Tribunal Administratif de Nantes — Décision N° TA44-2309523

jeudi 7 décembre 2023

JuridictionTribunal Administratif de Nantes
SectionTribunal Administratif de Nantes
N° DossierTA44-2309523
TypeDécision
RecoursExcès de pouvoir
PublicationC
Formation6ème Chambre
Avocat requérantSCHAUTEN

Texte intégral

Vu la procédure suivante :

Par une requête et un mémoire complémentaire enregistrés le 30 juin 2023 et le 16 novembre 2023, M. B, représenté par Me Schauten, demande au tribunal :

1°) d'annuler l'arrêté du 23 mai 2023 par lequel le préfet de Maine-et-Loire a refusé de lui délivrer un titre de séjour, lui a fait obligation de quitter le territoire français dans un délai de trente jours, a fixé le pays à destination duquel il pourra être reconduit d'office lorsque le délai sera expiré ;

2°) d'enjoindre au préfet de Maine-et-Loire, à titre principal, de lui délivrer un titre de séjour dans un délai de quinze jours à compter de la notification du jugement à intervenir, à titre subsidiaire, de procéder au réexamen de sa demande de titre de séjour, dans les mêmes conditions de délai et de lui délivrer une autorisation provisoire de séjour l'autorisant à travailler dans l'attente de ce réexamen ;

3°) de mettre à la charge de l'Etat la somme de 1 400 euros en application de l'article L. 761-1 du code de justice administrative.

Il soutient que :

S'agissant de la décision portant refus de titre de séjour :

- elle n'est pas suffisamment motivée ;

- elle est entachée d'une erreur de droit dès lors que le préfet s'est cru en situation de compétence liée et d'une méconnaissance de l'article 3 de l'accord entre le Gouvernement de la République française et le Gouvernement du royaume du Maroc en matière de séjour et d'emploi du 9 octobre 1987 ;

- elle est entachée d'une erreur manifeste d'appréciation en ce que le préfet a refusé de l'admettre exceptionnellement au séjour ;

S'agissant de la décision portant obligation de quitter le territoire français :

- elle n'est pas suffisamment motivée ;

- l'illégalité de la décision portant refus de titre de séjour la prive de base légale ;

- elle est entachée d'une erreur manifeste d'appréciation de ses conséquences sur sa situation personnelle ;

S'agissant de la décision fixant le pays de destination :

- l'illégalité des décisions portant refus de titre de séjour et obligation de quitter le territoire français la prive de base légale.

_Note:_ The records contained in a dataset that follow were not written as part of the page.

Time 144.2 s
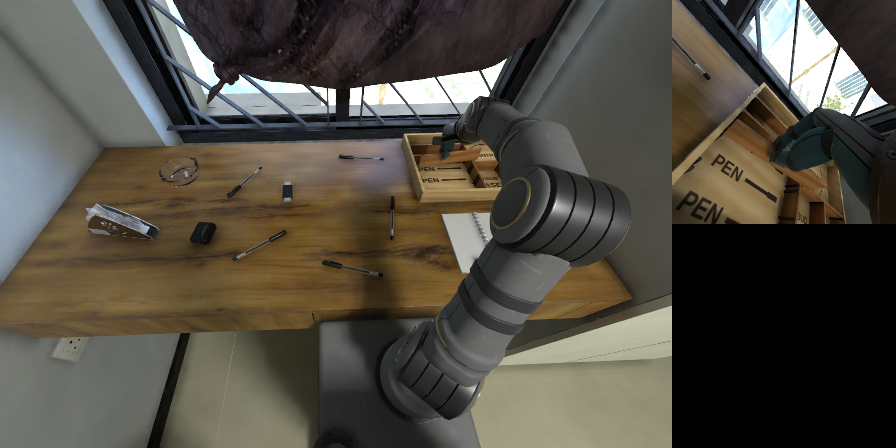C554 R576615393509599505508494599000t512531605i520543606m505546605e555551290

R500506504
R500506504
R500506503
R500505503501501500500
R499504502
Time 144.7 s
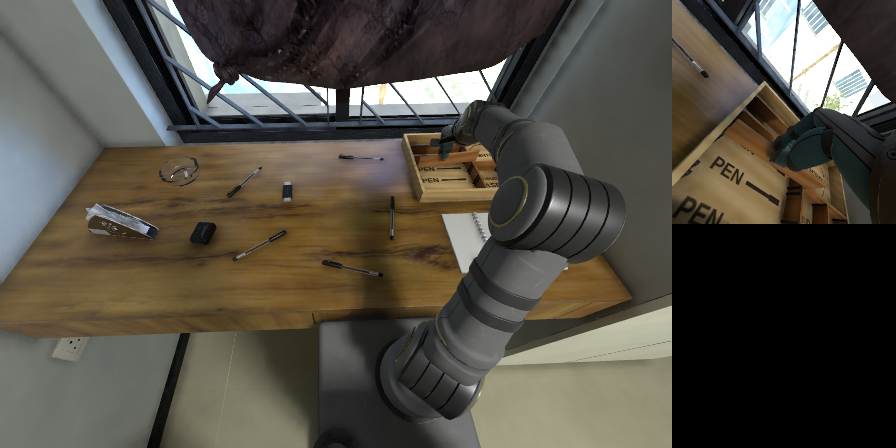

Par un mémoire en défense, enregistré le 11 septembre 2023, le préfet de Maine et Loire conclut au rejet de la requête.

Il fait valoir qu'aucun des moyens soulevés par le requérant n'est fondé.

Vu les autres pièces du dossier.

Vu :

- l'accord entre le Gouvernement de la République française et le Gouvernement du royaume du Maroc en matière de séjour et d'emploi du 9 octobre 1987 ;

- le code du travail ;

- le code de l'entrée et du séjour des étrangers et du droit d'asile ;

- le code des relations entre le public et l'administration ;

- le code de justice administrative.

Le président de la formation de jugement a dispensé la rapporteure publique, sur sa proposition, de prononcer des conclusions à l'audience.

Les parties ont été régulièrement averties du jour de l'audience.

Le rapport de M. Giraud, président-rapporteur a été entendu au cours de l'audience publique.

Considérant ce qui suit :

1. M. B, ressortissant marocain né le 16 juin 1988, est entré en France le 1er septembre 2017, sous couvert d'un visa D de travailleur saisonnier valable du 30 août 2017 au 28 novembre 2017. Le préfet de la Lozère lui a ensuite délivré une carte de séjour pluriannuelle portant la mention " travailleur saisonnier ", valable du 9 octobre 2017 au 8 octobre 2020. Le 6 avril 2018, le requérant a sollicité un changement de statut en vue de bénéficier d'un titre de séjour " salarié ". Par un arrêté du 10 juillet 2019, le préfet de Maine-et-Loire a refusé de lui délivrer un titre de séjour " salarié " et l'a obligé à quitter le territoire, décisions qui ont fait l'objet d'un recours qui a été rejeté par un jugement du tribunal administratif de Nantes en date du 31 mars 2022. Le 23 mai 2022, M. B a sollicité un titre de séjour sur le fondement de l'article 3 de l'accord entre le Gouvernement de la République française et le Gouvernement du royaume du Maroc en matière de séjour et d'emploi du 9 octobre 1987 et de l'article L. 435-1 du code de l'entrée et du séjour des étrangers et du droit d'asile. Sa demande a été rejetée par un arrêté du 23 mai 2023 portant en outre obligation de quitter le territoire français dans un délai de trente jours et fixant le pays à destination duquel il pourra être reconduit d'office lorsque le délai sera expiré. M. B demande au tribunal d'annuler cet arrêté.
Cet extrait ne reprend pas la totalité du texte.